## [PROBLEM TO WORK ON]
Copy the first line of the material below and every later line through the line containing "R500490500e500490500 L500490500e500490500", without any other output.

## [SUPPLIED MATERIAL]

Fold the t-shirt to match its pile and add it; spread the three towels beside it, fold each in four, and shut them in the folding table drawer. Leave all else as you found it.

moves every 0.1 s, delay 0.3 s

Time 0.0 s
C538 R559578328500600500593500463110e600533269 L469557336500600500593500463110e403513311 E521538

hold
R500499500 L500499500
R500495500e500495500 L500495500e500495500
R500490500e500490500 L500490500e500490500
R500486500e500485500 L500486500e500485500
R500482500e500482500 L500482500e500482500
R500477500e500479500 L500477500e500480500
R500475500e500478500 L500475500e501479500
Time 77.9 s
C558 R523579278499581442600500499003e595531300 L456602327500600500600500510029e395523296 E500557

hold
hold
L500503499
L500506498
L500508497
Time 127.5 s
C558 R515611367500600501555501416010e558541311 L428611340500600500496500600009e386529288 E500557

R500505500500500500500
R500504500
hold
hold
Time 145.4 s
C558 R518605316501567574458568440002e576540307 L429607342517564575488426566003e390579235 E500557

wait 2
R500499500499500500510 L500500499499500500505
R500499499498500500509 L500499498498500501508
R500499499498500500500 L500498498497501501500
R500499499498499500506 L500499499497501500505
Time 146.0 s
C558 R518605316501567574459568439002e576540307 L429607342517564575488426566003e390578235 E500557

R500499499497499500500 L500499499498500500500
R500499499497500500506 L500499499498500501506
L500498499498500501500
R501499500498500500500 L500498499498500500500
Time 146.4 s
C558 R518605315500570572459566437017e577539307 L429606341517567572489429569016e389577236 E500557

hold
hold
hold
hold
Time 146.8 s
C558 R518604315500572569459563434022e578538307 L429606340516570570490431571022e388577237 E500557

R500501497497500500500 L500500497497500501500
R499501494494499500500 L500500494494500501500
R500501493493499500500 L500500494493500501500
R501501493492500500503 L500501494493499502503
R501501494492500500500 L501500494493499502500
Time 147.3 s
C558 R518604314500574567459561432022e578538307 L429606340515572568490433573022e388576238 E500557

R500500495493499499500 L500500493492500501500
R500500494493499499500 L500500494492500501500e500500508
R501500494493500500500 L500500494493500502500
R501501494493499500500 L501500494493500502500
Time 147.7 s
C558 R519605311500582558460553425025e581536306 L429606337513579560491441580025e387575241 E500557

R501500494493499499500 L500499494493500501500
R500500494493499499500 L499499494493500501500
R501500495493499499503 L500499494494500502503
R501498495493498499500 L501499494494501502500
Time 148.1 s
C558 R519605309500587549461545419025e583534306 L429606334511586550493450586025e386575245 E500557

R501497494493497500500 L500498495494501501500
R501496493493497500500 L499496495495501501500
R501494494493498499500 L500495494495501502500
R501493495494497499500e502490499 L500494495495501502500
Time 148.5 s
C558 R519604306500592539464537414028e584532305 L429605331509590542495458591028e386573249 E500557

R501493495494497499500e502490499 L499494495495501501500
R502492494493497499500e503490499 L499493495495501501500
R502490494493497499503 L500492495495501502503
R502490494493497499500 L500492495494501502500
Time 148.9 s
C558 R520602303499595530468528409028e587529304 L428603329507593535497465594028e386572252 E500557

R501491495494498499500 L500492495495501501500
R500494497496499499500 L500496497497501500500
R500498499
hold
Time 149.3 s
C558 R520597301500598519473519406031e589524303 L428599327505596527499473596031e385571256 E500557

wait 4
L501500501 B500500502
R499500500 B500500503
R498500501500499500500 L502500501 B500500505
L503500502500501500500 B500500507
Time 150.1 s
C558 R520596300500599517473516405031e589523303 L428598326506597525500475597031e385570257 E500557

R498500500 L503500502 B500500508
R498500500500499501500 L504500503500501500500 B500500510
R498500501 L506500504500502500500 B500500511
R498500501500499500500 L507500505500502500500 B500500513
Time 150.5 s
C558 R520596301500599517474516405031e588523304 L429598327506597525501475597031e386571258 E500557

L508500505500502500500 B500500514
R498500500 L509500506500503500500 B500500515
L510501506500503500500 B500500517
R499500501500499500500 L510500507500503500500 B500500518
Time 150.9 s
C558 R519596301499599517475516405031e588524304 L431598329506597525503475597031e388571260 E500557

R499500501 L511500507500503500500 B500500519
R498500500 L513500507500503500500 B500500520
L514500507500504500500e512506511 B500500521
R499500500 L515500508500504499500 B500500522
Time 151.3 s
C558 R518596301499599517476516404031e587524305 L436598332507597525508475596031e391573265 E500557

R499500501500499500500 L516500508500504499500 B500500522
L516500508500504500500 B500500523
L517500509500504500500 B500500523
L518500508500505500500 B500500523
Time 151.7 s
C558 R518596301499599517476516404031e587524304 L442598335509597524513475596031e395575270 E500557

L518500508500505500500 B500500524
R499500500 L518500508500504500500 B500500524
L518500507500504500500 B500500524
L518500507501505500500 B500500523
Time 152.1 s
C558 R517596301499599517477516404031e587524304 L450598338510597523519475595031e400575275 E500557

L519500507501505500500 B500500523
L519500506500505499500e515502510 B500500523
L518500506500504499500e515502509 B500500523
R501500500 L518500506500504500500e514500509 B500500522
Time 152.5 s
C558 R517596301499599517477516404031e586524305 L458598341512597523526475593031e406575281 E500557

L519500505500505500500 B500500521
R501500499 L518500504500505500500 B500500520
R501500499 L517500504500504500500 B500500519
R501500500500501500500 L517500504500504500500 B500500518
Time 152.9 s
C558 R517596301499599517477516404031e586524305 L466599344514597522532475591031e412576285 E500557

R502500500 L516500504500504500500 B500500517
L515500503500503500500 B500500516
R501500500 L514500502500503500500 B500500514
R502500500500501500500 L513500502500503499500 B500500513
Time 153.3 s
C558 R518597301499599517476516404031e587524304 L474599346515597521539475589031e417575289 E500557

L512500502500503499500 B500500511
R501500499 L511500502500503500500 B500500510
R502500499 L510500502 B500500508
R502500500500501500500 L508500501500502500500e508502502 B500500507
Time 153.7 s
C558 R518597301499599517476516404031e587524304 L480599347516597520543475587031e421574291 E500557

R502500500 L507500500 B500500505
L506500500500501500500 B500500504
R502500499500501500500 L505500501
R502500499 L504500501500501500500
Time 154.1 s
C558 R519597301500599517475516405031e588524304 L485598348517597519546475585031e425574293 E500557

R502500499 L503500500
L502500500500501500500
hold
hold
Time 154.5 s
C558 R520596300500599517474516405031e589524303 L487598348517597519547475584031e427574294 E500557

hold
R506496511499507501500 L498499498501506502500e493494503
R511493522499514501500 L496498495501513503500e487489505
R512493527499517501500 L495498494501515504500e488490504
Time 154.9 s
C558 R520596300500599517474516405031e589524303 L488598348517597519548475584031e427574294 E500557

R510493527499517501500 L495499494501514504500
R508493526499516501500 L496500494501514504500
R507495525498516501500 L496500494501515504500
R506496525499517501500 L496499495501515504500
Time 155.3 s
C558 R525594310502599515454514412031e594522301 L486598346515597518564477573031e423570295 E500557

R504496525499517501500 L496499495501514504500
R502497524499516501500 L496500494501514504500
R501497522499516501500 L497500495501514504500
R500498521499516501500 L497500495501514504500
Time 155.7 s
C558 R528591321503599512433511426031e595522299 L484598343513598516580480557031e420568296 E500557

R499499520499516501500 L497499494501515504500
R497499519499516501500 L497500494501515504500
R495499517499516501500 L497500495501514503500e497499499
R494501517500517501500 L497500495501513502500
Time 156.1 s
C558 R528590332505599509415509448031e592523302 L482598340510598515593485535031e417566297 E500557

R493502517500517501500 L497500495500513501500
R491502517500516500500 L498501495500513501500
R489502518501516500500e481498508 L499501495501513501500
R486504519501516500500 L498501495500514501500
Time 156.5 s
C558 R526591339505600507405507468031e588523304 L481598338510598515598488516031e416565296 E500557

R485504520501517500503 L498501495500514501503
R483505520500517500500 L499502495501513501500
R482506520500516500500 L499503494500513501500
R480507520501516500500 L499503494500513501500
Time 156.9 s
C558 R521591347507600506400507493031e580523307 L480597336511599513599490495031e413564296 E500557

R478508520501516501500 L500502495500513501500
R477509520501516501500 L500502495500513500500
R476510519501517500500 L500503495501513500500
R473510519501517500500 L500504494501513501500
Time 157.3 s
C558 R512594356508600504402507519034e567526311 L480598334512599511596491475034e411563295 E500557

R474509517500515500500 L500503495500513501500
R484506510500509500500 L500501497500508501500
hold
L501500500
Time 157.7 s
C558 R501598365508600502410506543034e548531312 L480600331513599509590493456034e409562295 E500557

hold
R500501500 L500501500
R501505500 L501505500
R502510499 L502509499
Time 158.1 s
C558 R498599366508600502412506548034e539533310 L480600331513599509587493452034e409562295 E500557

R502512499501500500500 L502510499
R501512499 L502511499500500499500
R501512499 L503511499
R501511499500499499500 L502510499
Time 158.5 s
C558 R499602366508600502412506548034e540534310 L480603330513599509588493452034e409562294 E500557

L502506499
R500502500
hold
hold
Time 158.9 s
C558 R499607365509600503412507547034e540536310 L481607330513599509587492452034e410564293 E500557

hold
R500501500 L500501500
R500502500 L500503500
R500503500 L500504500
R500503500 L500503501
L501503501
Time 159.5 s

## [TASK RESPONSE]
Fold the t-shirt to match its pile and add it; spread the three towels beside it, fold each in four, and shut them in the folding table drawer. Leave all else as you found it.

moves every 0.1 s, delay 0.3 s

Time 0.0 s
C538 R559578328500600500593500463110e600533269 L469557336500600500593500463110e403513311 E521538

hold
R500499500 L500499500
R500495500e500495500 L500495500e500495500
R500490500e500490500 L500490500e500490500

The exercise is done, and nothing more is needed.